Von den Namen deß Ferulkrauts.
Das Ferulkraut wird Lateinisch aber NARTHEX unnd FERULA
genannt. Von den Kreutlern FERULA MAIOR zu underscheidt deß kleinen/
unnd CANNA FERULA, von wegen deß Rhorechtigen Stengels. Teutsch wirdt es genannt Ferulkraut und Steckenkraut/ dieweil man die
Stengel an statt der Stecken brauchet/ sich damit zu steuren.
Von der Natur/ Krafft/ Wirckung und Eygenschafft deß Ferulkrauts.
Die Wurtzel unnd der Samen deß Ferul oder Steckenkrauts/ haben eine Krafft zu wärmen/ zu trucknen/
subtiel unnd dünn zu machen. Das Marck aber deß frischen grünen Krauts/ hat ein zusammen ziehende unnd stopffende Eygenschafft.
Dieses Kraut ist den Eseln ein anmütige Speiß/ dem andern Viech aber ein tödlich Gifft.

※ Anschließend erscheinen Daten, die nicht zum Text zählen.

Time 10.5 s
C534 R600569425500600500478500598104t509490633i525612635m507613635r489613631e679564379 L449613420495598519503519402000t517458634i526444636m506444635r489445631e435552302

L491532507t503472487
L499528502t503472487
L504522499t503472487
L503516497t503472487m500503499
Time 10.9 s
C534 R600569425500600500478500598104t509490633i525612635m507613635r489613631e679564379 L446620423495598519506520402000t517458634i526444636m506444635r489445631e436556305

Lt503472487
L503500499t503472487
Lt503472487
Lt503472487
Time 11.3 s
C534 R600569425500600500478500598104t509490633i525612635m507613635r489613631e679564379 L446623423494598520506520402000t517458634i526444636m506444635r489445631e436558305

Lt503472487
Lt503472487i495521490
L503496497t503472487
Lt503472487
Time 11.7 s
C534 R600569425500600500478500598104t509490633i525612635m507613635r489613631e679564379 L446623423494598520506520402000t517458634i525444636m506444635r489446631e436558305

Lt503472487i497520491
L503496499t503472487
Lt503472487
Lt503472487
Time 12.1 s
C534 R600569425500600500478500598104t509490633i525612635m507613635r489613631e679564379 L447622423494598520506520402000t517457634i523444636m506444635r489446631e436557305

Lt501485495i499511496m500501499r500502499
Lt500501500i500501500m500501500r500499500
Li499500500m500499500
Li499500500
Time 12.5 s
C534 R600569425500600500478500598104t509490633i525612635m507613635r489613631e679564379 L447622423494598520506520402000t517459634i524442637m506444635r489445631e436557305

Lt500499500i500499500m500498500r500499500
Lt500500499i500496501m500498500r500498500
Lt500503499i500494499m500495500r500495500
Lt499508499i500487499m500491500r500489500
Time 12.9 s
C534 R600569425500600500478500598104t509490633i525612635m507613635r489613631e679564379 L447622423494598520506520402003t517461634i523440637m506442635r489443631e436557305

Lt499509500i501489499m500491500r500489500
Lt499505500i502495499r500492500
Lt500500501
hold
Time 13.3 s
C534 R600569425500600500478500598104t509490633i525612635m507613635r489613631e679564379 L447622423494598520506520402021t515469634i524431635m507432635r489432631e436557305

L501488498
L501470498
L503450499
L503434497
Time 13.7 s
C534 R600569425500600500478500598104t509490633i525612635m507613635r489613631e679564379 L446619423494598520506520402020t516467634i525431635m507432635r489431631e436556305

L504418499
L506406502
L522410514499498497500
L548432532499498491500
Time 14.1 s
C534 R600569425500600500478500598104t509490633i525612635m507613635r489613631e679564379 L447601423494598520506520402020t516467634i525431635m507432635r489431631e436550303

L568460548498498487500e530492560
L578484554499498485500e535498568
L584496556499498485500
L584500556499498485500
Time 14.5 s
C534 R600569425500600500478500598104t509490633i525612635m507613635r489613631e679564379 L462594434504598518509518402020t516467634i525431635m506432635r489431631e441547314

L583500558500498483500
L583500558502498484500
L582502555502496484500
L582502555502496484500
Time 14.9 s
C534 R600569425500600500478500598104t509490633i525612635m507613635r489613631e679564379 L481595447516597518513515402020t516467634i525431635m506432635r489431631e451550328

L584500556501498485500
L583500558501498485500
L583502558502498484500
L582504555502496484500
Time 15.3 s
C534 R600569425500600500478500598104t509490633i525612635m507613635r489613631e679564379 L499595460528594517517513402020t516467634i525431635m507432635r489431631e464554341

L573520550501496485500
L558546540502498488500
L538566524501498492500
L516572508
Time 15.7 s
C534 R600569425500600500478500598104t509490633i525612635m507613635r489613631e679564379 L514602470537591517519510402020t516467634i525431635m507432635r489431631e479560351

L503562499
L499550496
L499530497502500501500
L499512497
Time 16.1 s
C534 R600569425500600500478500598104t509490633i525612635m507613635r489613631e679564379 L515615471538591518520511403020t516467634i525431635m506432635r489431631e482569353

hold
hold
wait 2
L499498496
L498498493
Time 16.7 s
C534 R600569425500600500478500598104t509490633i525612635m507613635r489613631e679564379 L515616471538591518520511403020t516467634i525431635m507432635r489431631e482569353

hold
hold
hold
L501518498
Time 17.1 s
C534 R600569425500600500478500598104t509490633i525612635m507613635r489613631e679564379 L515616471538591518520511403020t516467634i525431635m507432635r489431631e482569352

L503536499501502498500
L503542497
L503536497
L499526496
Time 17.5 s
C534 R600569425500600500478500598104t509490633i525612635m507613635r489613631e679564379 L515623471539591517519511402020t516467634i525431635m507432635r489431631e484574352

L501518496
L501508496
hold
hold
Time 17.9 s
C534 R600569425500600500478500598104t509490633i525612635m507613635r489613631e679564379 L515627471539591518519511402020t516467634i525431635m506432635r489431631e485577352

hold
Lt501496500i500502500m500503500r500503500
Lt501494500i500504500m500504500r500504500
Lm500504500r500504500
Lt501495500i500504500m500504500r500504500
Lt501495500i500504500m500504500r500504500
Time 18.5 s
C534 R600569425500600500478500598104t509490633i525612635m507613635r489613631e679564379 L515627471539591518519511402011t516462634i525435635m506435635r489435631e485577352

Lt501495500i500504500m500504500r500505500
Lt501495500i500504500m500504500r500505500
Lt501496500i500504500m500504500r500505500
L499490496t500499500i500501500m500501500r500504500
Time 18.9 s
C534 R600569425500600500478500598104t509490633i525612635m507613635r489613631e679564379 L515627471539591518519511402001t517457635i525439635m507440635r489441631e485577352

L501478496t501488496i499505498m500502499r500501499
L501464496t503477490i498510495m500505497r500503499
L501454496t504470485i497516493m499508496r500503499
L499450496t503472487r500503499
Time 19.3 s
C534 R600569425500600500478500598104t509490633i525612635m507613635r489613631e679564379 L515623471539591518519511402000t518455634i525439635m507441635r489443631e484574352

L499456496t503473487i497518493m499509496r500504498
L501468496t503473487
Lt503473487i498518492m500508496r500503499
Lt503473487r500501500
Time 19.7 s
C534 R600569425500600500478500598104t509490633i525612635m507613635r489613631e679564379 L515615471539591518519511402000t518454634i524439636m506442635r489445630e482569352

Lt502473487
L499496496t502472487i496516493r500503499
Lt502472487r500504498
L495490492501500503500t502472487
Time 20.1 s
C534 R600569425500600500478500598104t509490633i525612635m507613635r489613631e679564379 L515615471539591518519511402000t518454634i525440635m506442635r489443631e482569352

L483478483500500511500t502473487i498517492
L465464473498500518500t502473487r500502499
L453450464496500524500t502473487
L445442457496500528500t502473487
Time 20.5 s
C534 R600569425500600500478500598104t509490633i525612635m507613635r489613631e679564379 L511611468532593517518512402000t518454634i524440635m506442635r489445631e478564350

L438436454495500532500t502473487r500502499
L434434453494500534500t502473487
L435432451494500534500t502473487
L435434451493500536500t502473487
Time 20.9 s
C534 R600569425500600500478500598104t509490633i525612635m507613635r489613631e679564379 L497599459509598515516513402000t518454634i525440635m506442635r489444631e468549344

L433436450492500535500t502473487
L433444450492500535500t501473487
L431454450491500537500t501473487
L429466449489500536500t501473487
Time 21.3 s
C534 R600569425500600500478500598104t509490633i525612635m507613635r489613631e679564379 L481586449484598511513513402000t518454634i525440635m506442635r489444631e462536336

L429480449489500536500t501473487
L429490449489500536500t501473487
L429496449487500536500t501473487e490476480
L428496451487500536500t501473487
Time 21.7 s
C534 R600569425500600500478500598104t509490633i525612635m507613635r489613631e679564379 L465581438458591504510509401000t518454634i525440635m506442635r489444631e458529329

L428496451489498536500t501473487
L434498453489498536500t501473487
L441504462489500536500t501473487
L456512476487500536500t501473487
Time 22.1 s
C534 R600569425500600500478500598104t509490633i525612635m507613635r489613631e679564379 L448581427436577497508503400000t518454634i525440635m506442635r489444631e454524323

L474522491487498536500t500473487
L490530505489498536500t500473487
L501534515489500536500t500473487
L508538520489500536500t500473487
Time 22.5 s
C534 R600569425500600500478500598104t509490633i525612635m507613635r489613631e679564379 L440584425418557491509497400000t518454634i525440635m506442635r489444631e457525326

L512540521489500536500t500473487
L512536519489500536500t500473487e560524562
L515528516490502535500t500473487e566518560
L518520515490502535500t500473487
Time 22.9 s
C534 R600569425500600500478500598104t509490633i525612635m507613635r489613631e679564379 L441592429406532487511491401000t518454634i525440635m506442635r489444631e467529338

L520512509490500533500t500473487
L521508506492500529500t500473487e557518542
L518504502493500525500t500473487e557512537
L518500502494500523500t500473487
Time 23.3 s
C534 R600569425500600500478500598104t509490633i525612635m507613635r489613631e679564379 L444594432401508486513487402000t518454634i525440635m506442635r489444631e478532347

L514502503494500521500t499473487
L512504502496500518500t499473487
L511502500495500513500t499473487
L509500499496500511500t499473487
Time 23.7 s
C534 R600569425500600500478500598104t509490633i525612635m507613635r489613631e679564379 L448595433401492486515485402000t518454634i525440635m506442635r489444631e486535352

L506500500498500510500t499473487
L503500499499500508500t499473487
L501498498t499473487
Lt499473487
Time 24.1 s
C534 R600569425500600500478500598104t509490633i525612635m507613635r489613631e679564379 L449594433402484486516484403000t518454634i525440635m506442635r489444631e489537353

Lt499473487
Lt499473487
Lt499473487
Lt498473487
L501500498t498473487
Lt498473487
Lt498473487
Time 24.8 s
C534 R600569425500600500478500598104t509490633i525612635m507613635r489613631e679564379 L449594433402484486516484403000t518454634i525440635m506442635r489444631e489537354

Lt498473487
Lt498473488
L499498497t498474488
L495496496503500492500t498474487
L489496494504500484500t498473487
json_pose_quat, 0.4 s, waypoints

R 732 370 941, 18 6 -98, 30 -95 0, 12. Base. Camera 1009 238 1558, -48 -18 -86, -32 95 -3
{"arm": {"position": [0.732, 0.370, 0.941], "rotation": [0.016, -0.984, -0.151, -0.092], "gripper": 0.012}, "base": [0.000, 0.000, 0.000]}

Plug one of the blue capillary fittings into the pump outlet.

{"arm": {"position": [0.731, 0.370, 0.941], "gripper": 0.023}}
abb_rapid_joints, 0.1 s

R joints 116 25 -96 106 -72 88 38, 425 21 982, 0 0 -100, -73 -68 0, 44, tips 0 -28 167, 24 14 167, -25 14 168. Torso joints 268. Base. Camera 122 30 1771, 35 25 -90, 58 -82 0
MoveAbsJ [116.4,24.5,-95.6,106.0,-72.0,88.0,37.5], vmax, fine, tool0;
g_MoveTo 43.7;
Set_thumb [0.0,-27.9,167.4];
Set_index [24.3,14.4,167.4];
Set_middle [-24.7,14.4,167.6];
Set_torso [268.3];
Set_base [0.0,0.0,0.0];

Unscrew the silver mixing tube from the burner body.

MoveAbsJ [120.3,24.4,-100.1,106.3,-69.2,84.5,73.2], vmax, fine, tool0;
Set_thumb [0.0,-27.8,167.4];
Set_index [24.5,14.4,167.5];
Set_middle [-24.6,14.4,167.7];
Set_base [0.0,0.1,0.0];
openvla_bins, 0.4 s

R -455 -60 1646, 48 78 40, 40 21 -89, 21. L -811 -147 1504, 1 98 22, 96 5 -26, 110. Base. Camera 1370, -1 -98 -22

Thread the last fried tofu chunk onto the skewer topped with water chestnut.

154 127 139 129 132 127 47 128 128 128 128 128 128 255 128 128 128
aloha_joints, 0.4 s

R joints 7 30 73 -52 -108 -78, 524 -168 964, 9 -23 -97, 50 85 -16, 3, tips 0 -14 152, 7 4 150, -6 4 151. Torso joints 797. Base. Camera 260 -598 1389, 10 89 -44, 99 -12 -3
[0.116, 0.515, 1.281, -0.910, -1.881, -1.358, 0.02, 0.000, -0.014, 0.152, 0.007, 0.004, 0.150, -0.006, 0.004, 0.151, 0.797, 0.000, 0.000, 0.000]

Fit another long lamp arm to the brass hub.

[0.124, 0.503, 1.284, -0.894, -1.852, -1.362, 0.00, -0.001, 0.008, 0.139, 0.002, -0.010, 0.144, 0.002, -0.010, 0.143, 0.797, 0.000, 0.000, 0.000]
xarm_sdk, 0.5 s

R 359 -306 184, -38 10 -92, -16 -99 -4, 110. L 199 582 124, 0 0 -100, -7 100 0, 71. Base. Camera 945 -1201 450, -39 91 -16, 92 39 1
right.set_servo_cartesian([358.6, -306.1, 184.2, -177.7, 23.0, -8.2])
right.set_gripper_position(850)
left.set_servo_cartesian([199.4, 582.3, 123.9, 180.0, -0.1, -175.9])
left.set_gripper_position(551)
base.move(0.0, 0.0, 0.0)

Jnnerlicher Gebrauch deß Ferulkrauts.
Das Marck oder das obgemeldte Aug deß frischen grünen Ferulkrauts/ ist nutz getruncken wider den
Bauchfluss/ Blutspeihen/ unnd das Kotzen. Auch ist er gut getruncken mit Wein/ wider die Biß der Viperschlangen.
Eusserlicher gebrauch deß Ferulkrauts.
Das Marck oder das obgemeldte Aug deß Ferulkrauts/ in die Nasen gesteckt/ stopffet das Nasenbluten.